For artifacts involving qualitative or proprietary data (e.g., interviews or closed-source components), authors must ensure appropriate anonymization and ethical/legal disclaimers. Artifacts should be well-packaged and self-contained. If the artifact cannot be released in full due to restrictions, a clear explanation should be included in the abstract and documentation.
Review and Author Interaction
Artifact evaluation is a collaborative process. Once the submission period ends, the reviewing period begins, during which the evaluation committee will inspect the artifact, attempt to run or review it, and assess its alignment with the paper’s claims. Reviewers will reach out to authors via the submission platform to resolve installation or usability issues.
Authors must be responsive during this phase, ideally replying to reviewer questions or issues within three working days. Reviewers will make a sincere effort to validate each artifact, and authors are encouraged to support this process. Authors will also be allowed to revise their artifact during this phase only in response to reviewer requests.

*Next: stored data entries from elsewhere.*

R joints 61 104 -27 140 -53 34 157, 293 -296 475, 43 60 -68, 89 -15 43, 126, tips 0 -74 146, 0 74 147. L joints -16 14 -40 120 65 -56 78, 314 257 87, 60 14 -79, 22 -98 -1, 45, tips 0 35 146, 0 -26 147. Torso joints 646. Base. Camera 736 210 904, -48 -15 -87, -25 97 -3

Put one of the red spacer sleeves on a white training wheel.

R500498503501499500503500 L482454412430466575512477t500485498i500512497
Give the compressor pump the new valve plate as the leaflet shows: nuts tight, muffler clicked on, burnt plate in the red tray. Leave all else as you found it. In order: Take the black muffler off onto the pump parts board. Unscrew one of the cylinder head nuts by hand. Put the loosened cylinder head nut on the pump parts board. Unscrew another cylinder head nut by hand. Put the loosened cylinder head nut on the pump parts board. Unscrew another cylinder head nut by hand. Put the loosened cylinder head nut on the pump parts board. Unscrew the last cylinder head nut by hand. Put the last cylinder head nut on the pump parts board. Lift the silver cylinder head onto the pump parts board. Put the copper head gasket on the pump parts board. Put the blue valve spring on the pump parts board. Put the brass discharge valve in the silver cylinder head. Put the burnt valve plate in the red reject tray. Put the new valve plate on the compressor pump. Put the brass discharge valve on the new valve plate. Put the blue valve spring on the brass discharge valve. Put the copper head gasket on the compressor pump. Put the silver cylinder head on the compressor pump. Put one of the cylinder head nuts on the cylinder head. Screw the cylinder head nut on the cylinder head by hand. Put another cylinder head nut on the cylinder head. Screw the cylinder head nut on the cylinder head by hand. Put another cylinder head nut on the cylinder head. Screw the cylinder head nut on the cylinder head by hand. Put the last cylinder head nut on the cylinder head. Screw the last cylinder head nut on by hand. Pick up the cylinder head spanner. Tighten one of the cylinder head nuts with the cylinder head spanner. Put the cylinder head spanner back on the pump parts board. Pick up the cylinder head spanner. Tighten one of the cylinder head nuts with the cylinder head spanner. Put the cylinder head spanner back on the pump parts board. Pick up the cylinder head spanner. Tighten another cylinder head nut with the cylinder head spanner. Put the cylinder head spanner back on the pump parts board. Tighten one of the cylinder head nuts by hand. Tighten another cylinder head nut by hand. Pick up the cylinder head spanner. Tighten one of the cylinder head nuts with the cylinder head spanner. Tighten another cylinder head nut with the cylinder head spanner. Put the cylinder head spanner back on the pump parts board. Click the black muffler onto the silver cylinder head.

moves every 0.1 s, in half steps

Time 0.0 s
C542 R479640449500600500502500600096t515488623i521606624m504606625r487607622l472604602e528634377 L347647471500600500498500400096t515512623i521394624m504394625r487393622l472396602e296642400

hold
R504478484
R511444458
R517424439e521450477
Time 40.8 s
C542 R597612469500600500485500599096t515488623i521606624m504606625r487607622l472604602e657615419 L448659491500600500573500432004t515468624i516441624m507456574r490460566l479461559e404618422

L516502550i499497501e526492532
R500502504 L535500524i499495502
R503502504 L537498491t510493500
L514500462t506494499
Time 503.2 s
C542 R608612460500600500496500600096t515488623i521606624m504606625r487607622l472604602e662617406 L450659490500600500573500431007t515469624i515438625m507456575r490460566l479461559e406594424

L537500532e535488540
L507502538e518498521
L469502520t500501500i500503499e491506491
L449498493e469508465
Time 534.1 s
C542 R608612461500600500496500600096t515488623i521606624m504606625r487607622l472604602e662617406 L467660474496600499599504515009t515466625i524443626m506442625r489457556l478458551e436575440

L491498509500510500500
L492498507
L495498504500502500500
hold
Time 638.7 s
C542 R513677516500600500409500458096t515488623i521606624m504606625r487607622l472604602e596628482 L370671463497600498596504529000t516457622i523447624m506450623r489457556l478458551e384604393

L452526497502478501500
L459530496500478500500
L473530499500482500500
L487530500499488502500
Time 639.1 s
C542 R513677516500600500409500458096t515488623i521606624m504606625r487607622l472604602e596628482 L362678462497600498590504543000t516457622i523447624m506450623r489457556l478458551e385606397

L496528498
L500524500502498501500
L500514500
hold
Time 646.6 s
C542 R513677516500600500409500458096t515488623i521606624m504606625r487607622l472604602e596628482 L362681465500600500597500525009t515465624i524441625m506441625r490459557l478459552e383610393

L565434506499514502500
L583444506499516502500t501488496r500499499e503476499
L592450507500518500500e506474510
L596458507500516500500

Our aim is not to reject artifacts but to bring them up to a reusable and shareable standard. The reviewing process is designed to help authors improve documentation and usability where needed. The final badge decisions will be based on what reviewers are able to verify and experience directly.

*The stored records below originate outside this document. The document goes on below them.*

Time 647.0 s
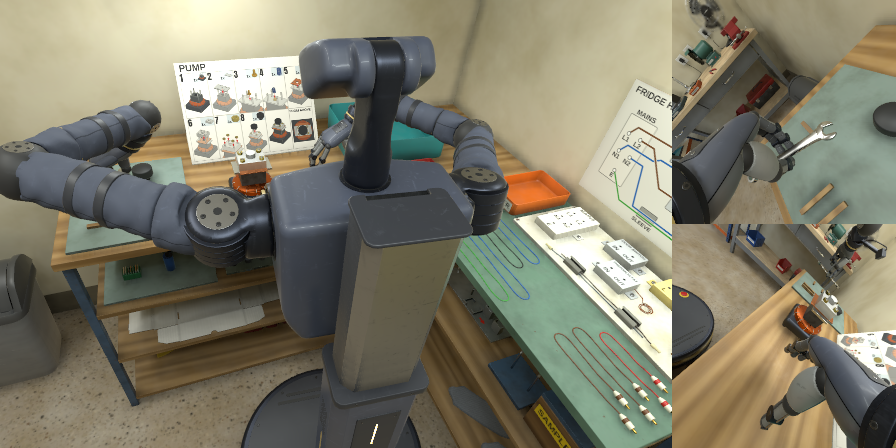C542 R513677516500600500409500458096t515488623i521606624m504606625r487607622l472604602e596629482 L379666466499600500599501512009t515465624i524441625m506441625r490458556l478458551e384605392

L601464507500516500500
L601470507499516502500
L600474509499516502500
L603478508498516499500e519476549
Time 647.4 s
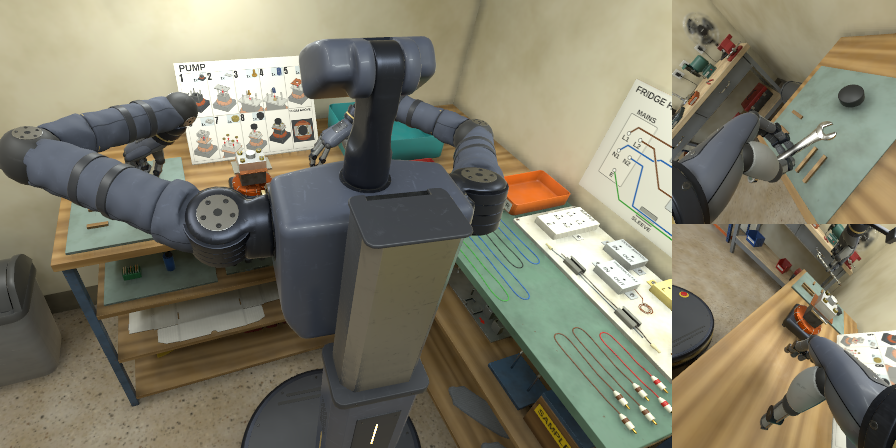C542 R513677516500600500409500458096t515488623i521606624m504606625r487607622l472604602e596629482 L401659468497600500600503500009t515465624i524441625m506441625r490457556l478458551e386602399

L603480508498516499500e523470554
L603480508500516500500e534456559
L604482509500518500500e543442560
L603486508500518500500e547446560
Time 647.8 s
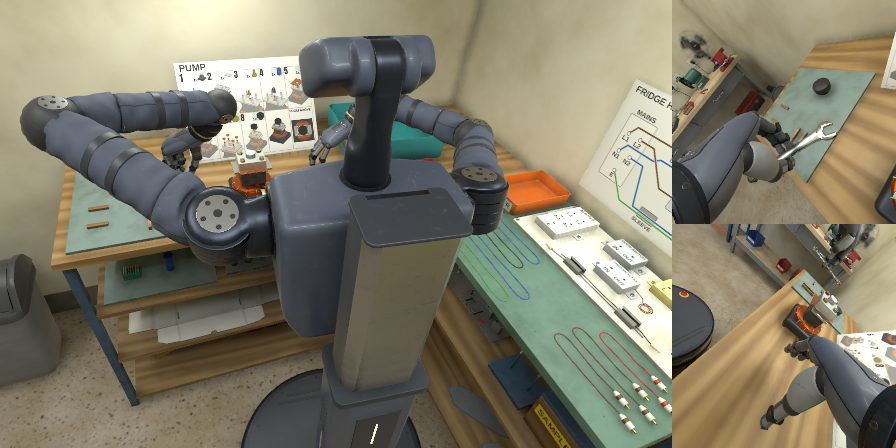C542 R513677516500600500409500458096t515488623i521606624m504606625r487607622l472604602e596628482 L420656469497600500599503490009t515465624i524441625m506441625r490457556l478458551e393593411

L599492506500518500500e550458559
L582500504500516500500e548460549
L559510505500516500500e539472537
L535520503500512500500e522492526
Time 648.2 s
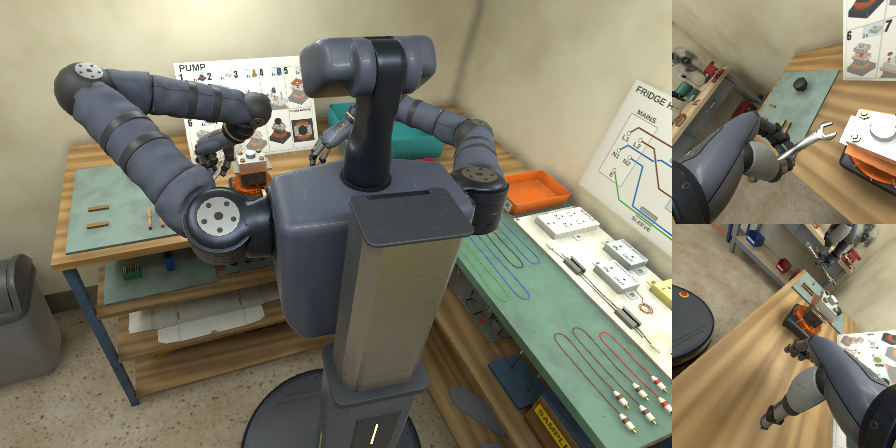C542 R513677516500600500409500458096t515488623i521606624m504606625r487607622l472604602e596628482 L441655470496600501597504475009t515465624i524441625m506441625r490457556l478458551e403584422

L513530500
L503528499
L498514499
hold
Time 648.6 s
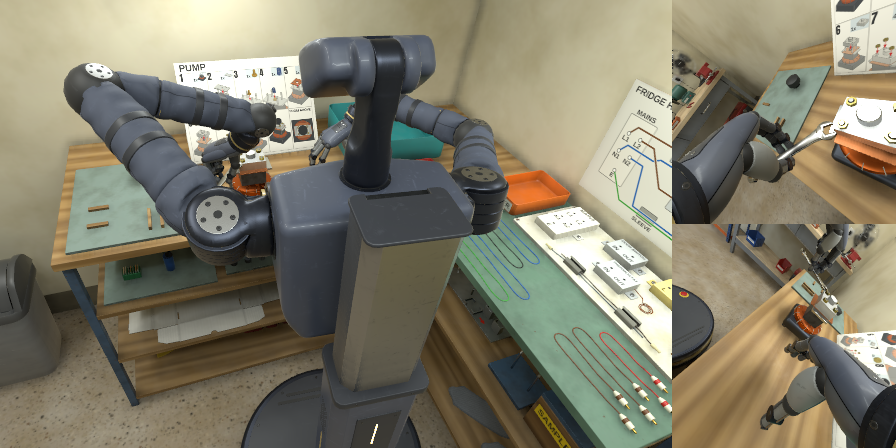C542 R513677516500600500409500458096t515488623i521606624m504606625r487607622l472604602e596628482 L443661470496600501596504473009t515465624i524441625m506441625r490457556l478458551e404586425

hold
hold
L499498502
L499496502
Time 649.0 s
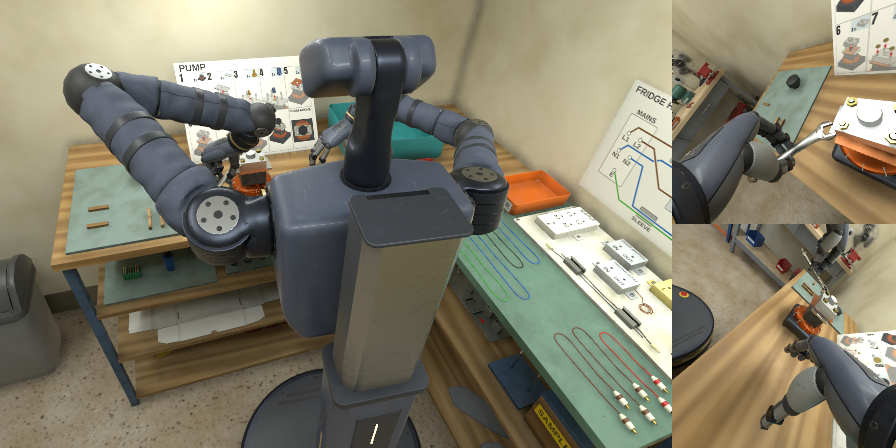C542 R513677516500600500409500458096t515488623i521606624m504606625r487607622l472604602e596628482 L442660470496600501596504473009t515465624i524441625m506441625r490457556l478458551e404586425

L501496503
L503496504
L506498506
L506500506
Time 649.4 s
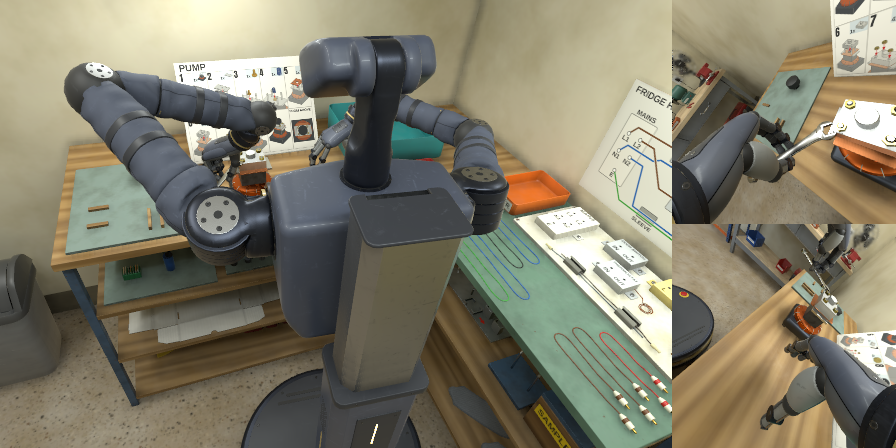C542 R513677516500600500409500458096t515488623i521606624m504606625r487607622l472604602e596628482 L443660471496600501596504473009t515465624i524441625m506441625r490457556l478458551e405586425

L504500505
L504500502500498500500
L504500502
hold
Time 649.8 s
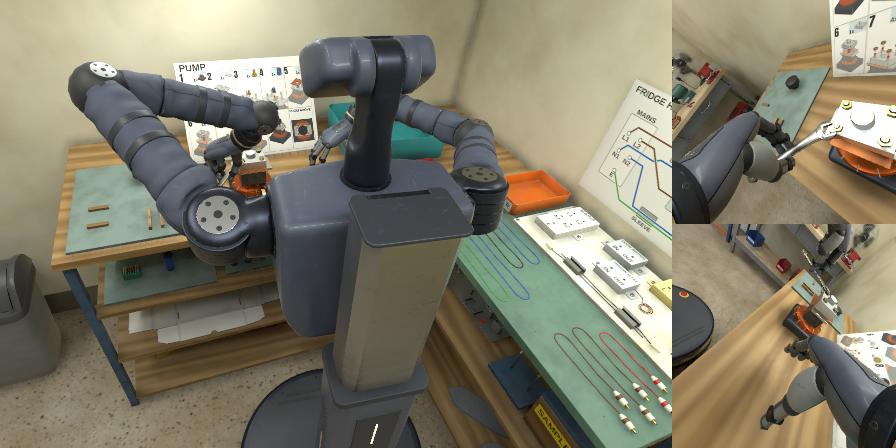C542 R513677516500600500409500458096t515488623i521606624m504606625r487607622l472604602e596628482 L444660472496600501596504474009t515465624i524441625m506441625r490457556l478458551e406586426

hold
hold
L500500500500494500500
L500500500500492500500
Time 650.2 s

Preparing Executable Artifacts
For executable artifacts (e.g., tools, frameworks, simulators), authors must provide an installation or setup package, ideally based on Docker or a virtual machine (e.g., VirtualBox). This ensures reviewers can evaluate the artifact in a consistent environment.
We encourage authors to test their artifacts on a clean system to confirm that the installation instructions are correct and complete. If the artifact uses uncommon dependencies or platform-specific code, those details must be clearly explained in the README.

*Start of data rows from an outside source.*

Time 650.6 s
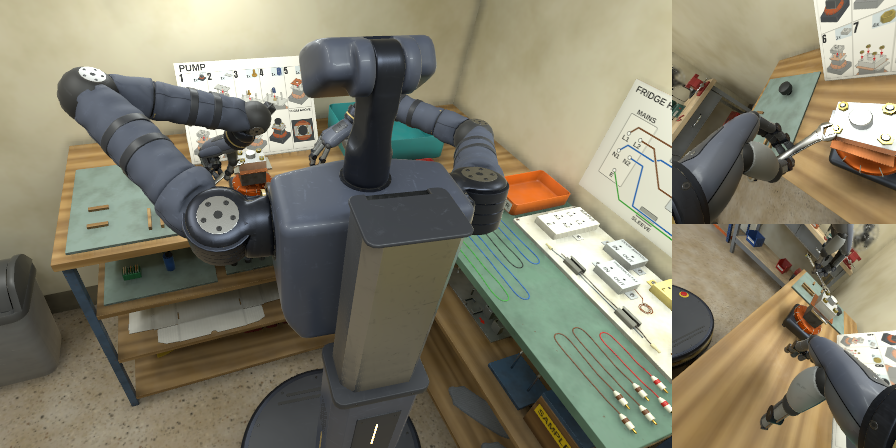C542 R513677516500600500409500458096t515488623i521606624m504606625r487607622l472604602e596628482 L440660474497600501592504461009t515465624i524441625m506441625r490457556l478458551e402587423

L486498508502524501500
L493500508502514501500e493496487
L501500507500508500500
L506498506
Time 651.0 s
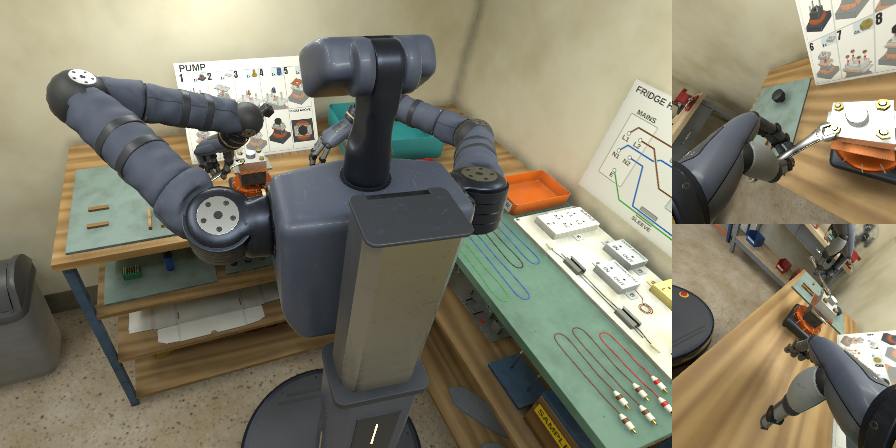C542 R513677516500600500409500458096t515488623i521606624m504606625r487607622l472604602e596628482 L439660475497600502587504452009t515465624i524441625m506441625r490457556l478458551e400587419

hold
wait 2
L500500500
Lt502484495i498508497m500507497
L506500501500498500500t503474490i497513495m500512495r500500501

Artifacts that require significant computation time (e.g., training models) should provide reduced or sample configurations that allow reviewers to run scaled-down versions of the experiments.
Preparing Non-Executable Artifacts
Non-executable artifacts (e.g., datasets, survey scripts, architectural documents) must be provided in standard formats such as PDF, CSV, plain text, or markdown. These can be packaged as a compressed file (e.g., ZIP or TAR). Documentation must describe the artifact’s structure, its relationship to the research paper, and instructions for how others might use it or repurpose it.
In all cases, the README should serve as the entry point for understanding and using the artifact. We strongly discourage scattering documentation across multiple files. Instead, consolidate it into a single, clear README file.
Licensing and Distribution
All submitted artifacts must include a clear license file. For artifacts applying for the Publicly Shared badge, the license must ensure public availability. We encourage authors to use open-source licenses for software (e.g., MIT, Apache 2.0) and open data licenses (e.g., CC BY 4.0) for datasets. If the license is restrictive for legal reasons, this must be explained.
What Qualifies as a Research Artifact?
In the context of ECSA 2026, a research artifact refers to any digital product that complements a paper’s scientific contribution by enabling other researchers to understand, inspect, verify, replicate, or extend the results. Artifacts are not limited to software. They encompass any product of research activity that captures the methodology, data, or process behind a paper’s findings.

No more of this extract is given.